At this point I am surprised that the loop even exits at all, given the conditions. If the user "Bach" doesn't have a million files and also does not have a million received shares, we need to find out why the while conditions believe that there is already a million existing files/shares in Bach's home.

pep29 commented 7 years ago

Yes, i understand about the meaning of (2), single each folder has to have a unique name. Somehow it behaves diffently here ...

pep29 commented 7 years ago

By the way, the $path value i got in the log, right before the return $path, are like this "\/Shared\/Admin" which is indeed correct, so this means the upgrade could maybe work, but it would take like a few hours because of the while-loop above?

pep29 commented 7 years ago

Or maybe not, is the while loop called for every user or just one time? Because right after that, i have only three lines in the log for the $path value

PVince81 commented 7 years ago

@pep29 what is the value of "$i" when it exits ?

If the path before return $path has no number appended, then it means that the function that concatenates the path doesn't work. Normally this $path = Filesystem::normalizePath($dir . '/' . $name . ' ('.$i.')' . $ext); should actually add the number behind. If it doesn't then there is something wrong with string concatenation in your PHP version, or something bad happening inside of normalizePath.

The upgrade could maybe work, yes. But if a simple path concatenation is causing trouble, you'll likely have other worse trouble in your OC instance.

while loop called for every user or just one time

It is only called when there are duplicates to resolve. If the resulting $path is still pointing at a duplicate, then next time the user has a FS-related PHP request, it will run the loop again. At this stage I already expect that if this user "Bach" logs in, it will take an hour or so just to login.

PVince81 commented 7 years ago

opensuse 13.1

btw, you should really update this. opensuse 13.1 is EOL since a long time already: https://en.opensuse.org/Lifetime

Since you have PHP 5.6 I think it should still work fine.

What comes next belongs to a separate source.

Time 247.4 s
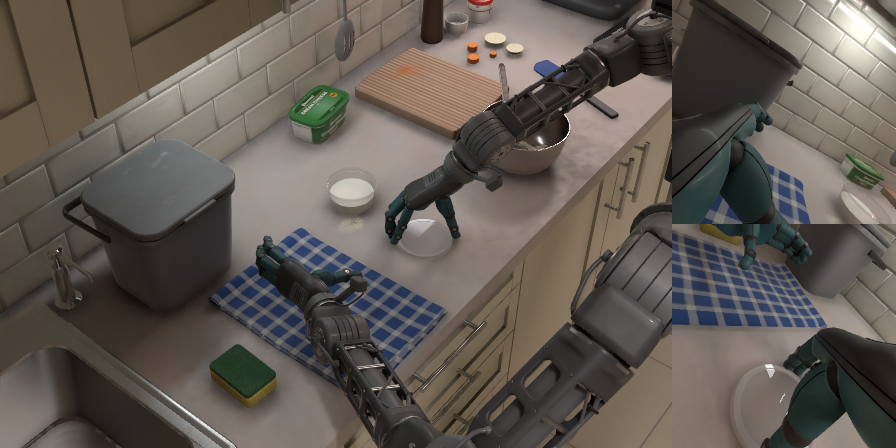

But that string concatenation issue worries me now.

PVince81 commented 7 years ago

Another thing to try:

diff --git a/apps/files_sharing/lib/SharedMount.php b/apps/files_sharing/lib/SharedMount.php
index 0e2aa4baa3..a52a8a465f 100644
--- a/apps/files_sharing/lib/SharedMount.php
+++ b/apps/files_sharing/lib/SharedMount.php
@@ -128,7 +128,8 @@ class SharedMount extends MountPoint implements MoveableMount {
         * @param SharedMount[] $mountpoints
         * @return mixed
         */
-       private function generateUniqueTarget($path, $view, array $mountpoints) {
+       private function generateUniqueTarget($inputPath, $view, array $mountpoints) {
+               $path = $inputPath;
                $pathinfo = pathinfo($path);
                $ext = (isset($pathinfo['extension'])) ? '.'.$pathinfo['extension'] : '';
                $name = $pathinfo['filename'];

If that doesn't solve the problem, then I suggest to do the debug dance around and into the "normalizedPath" function to find out what is happening and why the path concatenation doesn't seem to work.

pep29 commented 7 years ago

I haven't tried the change yet, but i just found something, it actually works well, but at somepoint i get stuck in the while loop, meaning i see the mentioned three $path value right before the return $path in the log file, and after that the while loop is going crazing, maybe with the fourth folder(?!)